Should percentages be reported with decimal places? When presenting data using a percentage, is it a good thing to have decimal places, say 2 decimal places instead of rounding off to whole numbers?
For example, instead of 23.43%, you round off to 23%.
I am looking at this from the perspective of whether the 2 decimal places accuracy will make much difference since we are dealing with percentage and not raw data value.
 A: It depends on the size of the differences between classes. In most applications, saying the 73% prefer option A and 27% prefer option B is perfectly acceptable. But if you're dealing in an election where candidate X has 50.15% of votes and candidate Y has 49.86%, the decimal places are very much necessary.

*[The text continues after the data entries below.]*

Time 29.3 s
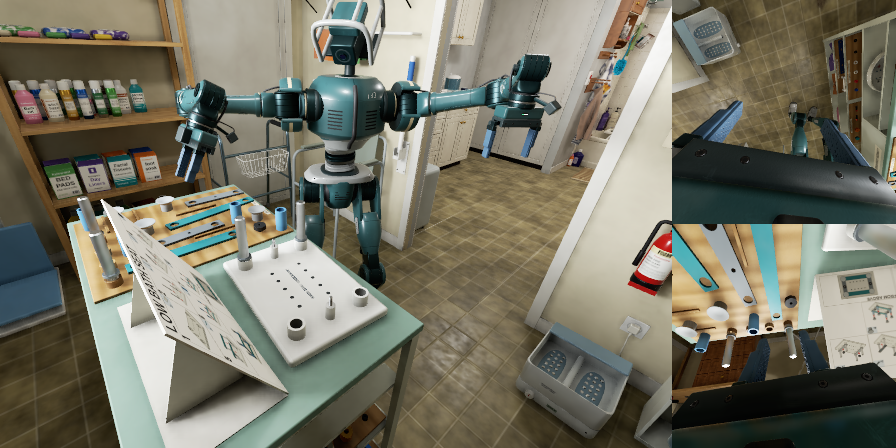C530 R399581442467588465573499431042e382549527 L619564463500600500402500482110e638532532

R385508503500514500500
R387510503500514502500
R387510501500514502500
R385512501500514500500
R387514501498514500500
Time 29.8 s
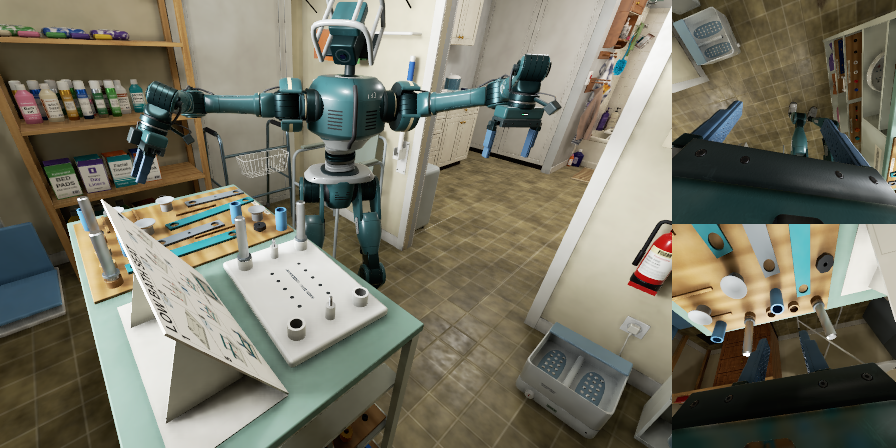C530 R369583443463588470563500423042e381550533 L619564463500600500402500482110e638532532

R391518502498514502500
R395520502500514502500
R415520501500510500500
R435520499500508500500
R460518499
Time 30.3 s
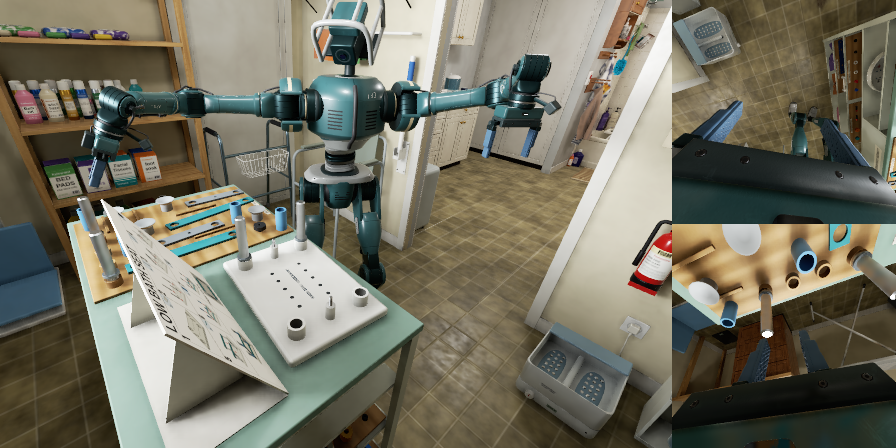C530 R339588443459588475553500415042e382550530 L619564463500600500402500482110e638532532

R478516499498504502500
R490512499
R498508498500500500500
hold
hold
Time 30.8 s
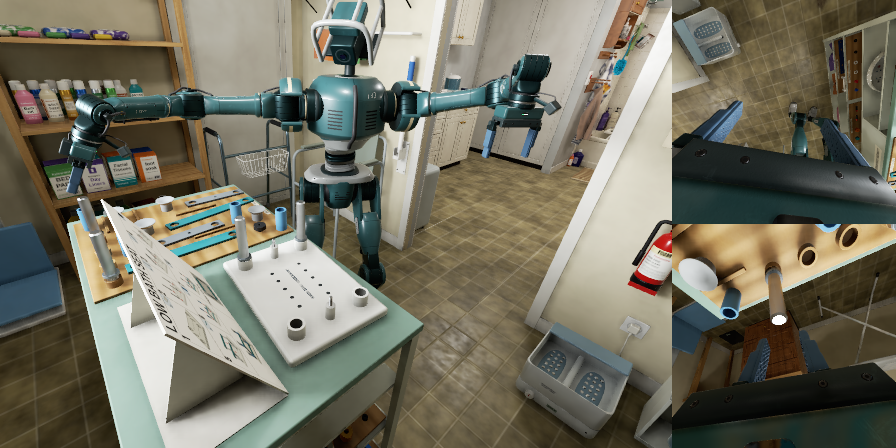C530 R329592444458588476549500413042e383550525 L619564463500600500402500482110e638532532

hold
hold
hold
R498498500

Of course, you need to take care to make sure that all classes add up to 100%. In my electoral example above, they add up to 100.01%. In that case you might even consider adding a third decimal place.

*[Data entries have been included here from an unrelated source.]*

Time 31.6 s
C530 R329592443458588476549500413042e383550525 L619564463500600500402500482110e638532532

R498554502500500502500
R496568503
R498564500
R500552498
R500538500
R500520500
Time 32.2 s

A: Different organisations often have conflicting rules for the precision in reporting of results. Ultimately there is a trade-off between when seeing the extra digits is useful, versus cases where unnecessary and excessive precision "can swamp the reader, overcomplicate the story and obscure the message" — a subject explored by Tim Cole (2015) in a piece that I found gave a useful guide to "sensible" precision in reporting, and a comparison of leading style manuals. His advice on percentages was as follows:

Integers, or one decimal place for values under 10%. Values over 90% may need one decimal place if their complement is informative. Use two or more decimal places only if the range of values is less than 0.1%
Examples: 0.1%, 5.3%, 27%, 89%, 99.6%

By "complement" he is referring to cases where one might be interested in the "other lot", e.g. if I tell you 98% of patients in a trial got better, you may well be interested in the 2% who did not, and in that case another decimal place to distinguish whether that "2%" really means "2.4% or "1.6%" would actually be useful.
References
Cole, T. J. (2015). Too many digits: the presentation of numerical data. Archives of disease in childhood, 100(7), 608-609. http://dx.doi.org/10.1136/archdischild-2014-307149
A: This is a significant figures issue, and is dependent upon the precision of the numbers underlying the percentages. The technically correct number of significant figures is not dependent upon downstream use or the differences between percentage values.
If you're trying to express a percentage describing 5 items out of 7, it would be absurd to claim that it's 71.4285714285% - you simply don't have the precision to back up all those decimal places. When doing division, your answer should have as many significant figures and the fewest number of sig figs in your starting numbers. Here, you only have 1 significant figure, so the percentage should really just be 70%, not even 71%. If you had another example where you want to express 71428 items out of 100000, then you are justified in using more significant figures, all the way out to 71.428%.
Even if you have great precision, it's often preferable to truncate for human readability. Depending on your domain, adding those two extra decimal places may or may not make a difference. You should never over-report significant figures, but you may be justified in under-reporting them if your statistical precision is greater than what's needed for your application.